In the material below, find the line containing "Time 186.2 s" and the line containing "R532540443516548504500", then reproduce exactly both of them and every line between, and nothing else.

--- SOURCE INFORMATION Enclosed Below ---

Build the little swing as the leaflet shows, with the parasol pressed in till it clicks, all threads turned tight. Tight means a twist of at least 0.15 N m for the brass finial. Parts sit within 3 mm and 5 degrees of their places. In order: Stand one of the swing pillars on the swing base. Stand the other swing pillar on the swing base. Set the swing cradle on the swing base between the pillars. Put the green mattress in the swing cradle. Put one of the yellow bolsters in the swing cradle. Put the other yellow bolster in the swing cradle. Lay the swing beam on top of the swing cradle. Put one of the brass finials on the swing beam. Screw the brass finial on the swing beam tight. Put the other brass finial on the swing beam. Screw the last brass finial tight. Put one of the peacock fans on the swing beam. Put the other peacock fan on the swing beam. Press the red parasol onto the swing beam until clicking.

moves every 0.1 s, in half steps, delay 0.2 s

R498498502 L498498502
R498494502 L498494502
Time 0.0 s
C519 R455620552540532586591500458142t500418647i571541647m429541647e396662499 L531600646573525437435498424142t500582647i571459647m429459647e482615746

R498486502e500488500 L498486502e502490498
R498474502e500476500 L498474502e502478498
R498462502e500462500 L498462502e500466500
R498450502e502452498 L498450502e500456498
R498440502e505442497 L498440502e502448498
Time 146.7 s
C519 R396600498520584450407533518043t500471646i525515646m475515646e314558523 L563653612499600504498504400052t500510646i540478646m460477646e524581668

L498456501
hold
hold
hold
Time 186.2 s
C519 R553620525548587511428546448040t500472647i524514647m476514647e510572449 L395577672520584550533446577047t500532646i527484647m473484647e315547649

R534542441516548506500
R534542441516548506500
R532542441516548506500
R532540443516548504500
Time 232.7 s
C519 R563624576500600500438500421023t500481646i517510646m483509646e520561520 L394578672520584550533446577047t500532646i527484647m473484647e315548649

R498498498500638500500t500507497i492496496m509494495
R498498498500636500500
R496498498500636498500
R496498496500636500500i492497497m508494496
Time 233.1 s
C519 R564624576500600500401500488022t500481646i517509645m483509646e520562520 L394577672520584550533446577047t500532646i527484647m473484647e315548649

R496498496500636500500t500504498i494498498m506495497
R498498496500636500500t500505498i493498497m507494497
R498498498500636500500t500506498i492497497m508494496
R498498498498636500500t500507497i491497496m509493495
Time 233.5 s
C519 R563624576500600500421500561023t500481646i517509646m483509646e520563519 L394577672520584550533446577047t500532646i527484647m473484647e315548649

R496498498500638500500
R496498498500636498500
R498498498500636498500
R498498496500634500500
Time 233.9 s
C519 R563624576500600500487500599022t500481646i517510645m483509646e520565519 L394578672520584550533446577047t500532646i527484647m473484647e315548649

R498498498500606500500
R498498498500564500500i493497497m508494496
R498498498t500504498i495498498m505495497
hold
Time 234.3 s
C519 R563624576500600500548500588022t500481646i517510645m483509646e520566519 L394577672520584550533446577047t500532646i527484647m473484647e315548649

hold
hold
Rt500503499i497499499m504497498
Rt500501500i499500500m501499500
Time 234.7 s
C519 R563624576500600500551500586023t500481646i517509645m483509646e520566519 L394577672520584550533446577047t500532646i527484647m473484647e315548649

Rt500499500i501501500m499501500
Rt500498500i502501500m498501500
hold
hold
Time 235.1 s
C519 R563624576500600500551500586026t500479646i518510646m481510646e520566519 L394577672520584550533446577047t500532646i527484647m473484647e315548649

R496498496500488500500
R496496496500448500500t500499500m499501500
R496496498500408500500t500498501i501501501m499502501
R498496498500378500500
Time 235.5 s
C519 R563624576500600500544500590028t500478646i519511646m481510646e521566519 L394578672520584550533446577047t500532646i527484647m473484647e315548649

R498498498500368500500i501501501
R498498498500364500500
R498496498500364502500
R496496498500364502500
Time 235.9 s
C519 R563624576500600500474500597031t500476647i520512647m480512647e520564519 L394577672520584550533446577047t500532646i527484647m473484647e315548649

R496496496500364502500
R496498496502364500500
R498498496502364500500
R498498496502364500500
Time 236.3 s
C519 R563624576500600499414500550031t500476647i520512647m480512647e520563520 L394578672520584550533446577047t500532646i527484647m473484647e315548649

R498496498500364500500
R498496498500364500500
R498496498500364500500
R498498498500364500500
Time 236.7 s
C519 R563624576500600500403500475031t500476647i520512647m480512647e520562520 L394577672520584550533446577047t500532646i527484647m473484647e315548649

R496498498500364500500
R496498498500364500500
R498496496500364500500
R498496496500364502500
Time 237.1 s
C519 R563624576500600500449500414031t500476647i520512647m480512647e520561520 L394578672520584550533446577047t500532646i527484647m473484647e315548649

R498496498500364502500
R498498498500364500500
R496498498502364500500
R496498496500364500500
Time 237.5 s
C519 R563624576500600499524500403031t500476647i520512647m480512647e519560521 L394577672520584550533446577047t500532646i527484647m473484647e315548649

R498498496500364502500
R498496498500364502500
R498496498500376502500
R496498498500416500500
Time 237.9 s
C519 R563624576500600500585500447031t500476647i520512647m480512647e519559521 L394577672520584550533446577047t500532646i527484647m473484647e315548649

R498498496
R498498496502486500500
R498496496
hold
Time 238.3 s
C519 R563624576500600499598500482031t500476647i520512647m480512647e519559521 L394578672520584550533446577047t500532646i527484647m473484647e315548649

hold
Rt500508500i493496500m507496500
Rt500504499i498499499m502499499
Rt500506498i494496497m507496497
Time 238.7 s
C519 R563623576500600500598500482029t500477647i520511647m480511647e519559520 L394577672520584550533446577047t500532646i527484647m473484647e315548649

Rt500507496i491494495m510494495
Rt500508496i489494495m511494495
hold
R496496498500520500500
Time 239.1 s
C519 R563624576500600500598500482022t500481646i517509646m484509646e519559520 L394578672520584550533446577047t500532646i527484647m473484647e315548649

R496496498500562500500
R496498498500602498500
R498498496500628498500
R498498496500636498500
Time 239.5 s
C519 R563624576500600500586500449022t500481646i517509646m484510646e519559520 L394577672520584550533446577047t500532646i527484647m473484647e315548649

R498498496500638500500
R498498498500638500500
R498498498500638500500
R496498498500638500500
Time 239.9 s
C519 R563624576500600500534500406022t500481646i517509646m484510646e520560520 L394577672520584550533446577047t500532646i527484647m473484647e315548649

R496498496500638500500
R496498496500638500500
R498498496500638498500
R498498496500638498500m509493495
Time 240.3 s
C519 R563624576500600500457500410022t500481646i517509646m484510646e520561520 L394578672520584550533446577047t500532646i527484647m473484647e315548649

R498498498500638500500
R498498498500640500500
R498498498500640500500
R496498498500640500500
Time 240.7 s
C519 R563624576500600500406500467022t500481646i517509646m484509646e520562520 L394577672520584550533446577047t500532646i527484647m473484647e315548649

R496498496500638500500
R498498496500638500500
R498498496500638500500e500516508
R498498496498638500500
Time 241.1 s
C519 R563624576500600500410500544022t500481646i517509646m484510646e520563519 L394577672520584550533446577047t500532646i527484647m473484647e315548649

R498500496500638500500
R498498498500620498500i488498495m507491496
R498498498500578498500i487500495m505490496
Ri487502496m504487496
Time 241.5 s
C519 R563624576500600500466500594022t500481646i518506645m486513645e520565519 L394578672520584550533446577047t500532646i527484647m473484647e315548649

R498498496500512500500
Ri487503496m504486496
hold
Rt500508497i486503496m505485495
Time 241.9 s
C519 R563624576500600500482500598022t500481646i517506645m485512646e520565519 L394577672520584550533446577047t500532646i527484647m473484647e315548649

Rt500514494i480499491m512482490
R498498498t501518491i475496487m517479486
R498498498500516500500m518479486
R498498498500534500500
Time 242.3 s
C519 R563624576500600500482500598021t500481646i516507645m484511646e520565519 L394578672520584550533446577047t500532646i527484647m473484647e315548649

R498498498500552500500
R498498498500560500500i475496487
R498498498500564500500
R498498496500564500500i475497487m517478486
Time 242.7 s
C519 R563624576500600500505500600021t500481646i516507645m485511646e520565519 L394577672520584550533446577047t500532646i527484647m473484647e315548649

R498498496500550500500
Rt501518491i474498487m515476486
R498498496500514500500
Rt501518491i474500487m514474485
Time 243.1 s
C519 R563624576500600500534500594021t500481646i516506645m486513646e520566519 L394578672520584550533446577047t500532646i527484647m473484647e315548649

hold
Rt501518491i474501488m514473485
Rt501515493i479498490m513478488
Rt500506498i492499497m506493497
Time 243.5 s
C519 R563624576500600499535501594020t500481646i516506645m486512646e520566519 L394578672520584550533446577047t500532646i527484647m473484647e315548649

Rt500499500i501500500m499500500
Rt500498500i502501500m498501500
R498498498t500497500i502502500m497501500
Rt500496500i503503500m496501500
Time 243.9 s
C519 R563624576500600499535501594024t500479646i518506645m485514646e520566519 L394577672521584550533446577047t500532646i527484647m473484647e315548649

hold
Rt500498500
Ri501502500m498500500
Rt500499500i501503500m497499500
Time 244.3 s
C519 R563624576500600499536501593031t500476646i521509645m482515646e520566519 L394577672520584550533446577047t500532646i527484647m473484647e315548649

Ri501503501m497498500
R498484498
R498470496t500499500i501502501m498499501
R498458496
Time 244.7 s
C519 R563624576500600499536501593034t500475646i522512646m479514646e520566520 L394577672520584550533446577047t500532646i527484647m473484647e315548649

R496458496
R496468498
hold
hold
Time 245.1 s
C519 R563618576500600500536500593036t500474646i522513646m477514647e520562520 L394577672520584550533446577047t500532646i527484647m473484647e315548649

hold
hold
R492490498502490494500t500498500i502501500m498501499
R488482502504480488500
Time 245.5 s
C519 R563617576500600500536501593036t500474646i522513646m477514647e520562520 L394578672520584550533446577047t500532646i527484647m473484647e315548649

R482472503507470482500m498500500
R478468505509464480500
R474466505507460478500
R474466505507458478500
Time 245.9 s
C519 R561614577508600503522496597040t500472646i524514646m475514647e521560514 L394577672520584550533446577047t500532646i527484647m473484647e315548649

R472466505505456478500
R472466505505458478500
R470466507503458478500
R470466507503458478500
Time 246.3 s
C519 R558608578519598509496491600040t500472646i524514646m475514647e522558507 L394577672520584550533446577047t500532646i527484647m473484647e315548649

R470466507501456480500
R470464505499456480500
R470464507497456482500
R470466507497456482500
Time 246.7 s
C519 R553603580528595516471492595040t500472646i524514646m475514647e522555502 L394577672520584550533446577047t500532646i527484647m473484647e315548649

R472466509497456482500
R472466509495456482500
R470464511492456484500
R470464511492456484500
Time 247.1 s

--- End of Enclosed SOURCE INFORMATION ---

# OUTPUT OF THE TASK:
Time 186.2 s
C519 R553620525548587511428546448040t500472647i524514647m476514647e510572449 L395577672520584550533446577047t500532646i527484647m473484647e315547649

R534542441516548506500
R534542441516548506500
R532542441516548506500
R532540443516548504500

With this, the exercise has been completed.